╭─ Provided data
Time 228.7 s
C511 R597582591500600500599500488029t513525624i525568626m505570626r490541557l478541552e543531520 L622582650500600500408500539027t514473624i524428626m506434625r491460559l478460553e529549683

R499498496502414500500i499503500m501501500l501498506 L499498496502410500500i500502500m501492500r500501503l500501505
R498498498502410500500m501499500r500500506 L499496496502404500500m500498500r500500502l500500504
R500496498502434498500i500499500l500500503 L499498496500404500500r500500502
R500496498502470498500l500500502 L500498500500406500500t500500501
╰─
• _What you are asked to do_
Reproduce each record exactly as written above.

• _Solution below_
Time 228.7 s
C511 R597582591500600500599500488029t513525624i525568626m505570626r490541557l478541552e543531520 L622582650500600500408500539027t514473624i524428626m506434625r491460559l478460553e529549683

R499498496502414500500i499503500m501501500l501498506 L499498496502410500500i500502500m501492500r500501503l500501505
R498498498502410500500m501499500r500500506 L499496496502404500500m500498500r500500502l500500504
R500496498502434498500i500499500l500500503 L499498496500404500500r500500502
R500496498502470498500l500500502 L500498500500406500500t500500501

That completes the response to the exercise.